Edge Inference Score

Edges → Inf. result

Users can set an alarm threshold for the inference score when creating a stream. If the score of the inference result received from the Edge is lower than the threshold, the inference is classified as a warning. When the inference result is uploaded to the Edge Conductor, the system checks the inference score and sends an alert if it is below the threshold. Users can check the score values of each inference through the Inference Result Table, click on the inference content to view detailed data about the inference, and if it is determined that the model has inferred incorrectly or the model's accuracy has decreased, they can improve the inference accuracy of the Edges by reconstructing the training data and redeploying the model.



Inference Result

Edges → Inf. result

All AI Solutions of Mellerikat output summarized information about the inference results for performed inference tasks.

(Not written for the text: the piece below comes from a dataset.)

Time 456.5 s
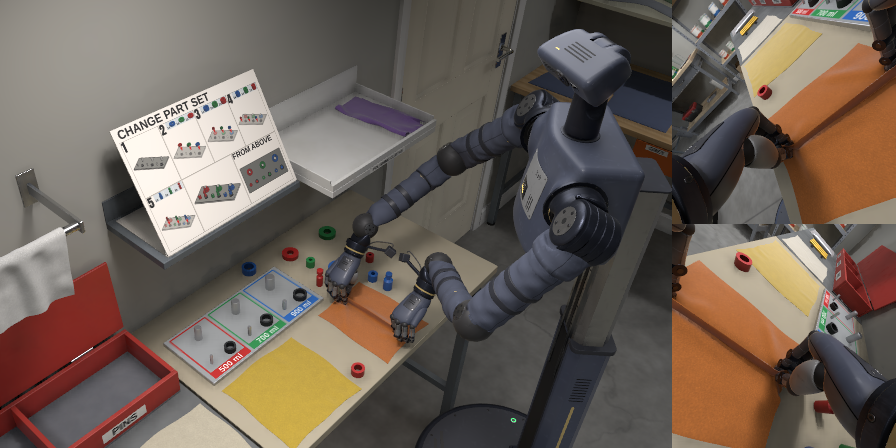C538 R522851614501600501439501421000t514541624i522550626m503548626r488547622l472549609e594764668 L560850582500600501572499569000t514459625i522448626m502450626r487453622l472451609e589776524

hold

The summarized information of the inference results is structured as follows:

Summary Information of Inference Results

  • Time : The time the inference was performed
  • Input File : Input File of inference
  • Result : The result inferred by the model
  • Score: The performance metric of the model's inference result
  • Model Version: The version of the model
  • Note: Additional information or remarks about the inference
  • Output: Inference result detailed data. Table or image data
  • Log: Inference Log

The summarized information of the inference results is designed to output values suitable for the characteristics of the problem that the provider of the AI Solution intends to solve. For the settings of the AI Solution for the inference result, refer to the AI Solution. Additionally, by clicking on the result of each inference task, you can view detailed data, which supports image or table data.


Detailed Inference Score

The score represents the model's performance or information that can be referenced for labeling and retraining the model. For example, in anomaly detection, performance can be represented by the number of anomaly points relative to the total number of points, or in classification problems, if the score is a probability value, data where the model predicted with uncertainty can be checked.



Inference Result Detail

Edges → Inf. result

View as Album

Inference results for image data can be viewed as an album. The album provides a probability bar graph of the class inferred by the model at the bottom of the image, allowing intuitive verification of the model's performance.

View as Table

Displays the tabular data used for inference in a table. Users can view the data used for inference through the screen.



Inference failure

Edges → Inf. Failure

In the case of inference failure, provide information to help the user identify the cause of the problem.

Summary Information

  • Time : The time the inference was performed
  • Input File : Input File of inference
  • Model Version: The version of the model
  • Message : The messge of Inference Failure
  • Log : Inference Failure Log


Providing Standard Inference Results for Customizable User Analytics

Mellerikat is a service that can solve various problems with various AI Solutions. Therefore, there are various forms of inference results, and to verify inference results, individual visualization methods for inference results for each AI Solution or problem are required. This data visualization can be more effectively and efficiently customized and optimized through specialized services or solutions based on the user's business, industry, technology, and problem. Therefore, Mellerikat focuses on operating and optimizing AI models and delivering standardized inference results to users, who then use the provided inference results to conduct analysis/visualization suitable for their needs. To this end, Mellerikat regulates AI Solutions to provide standardized forms of summarized/detailed information for inference results.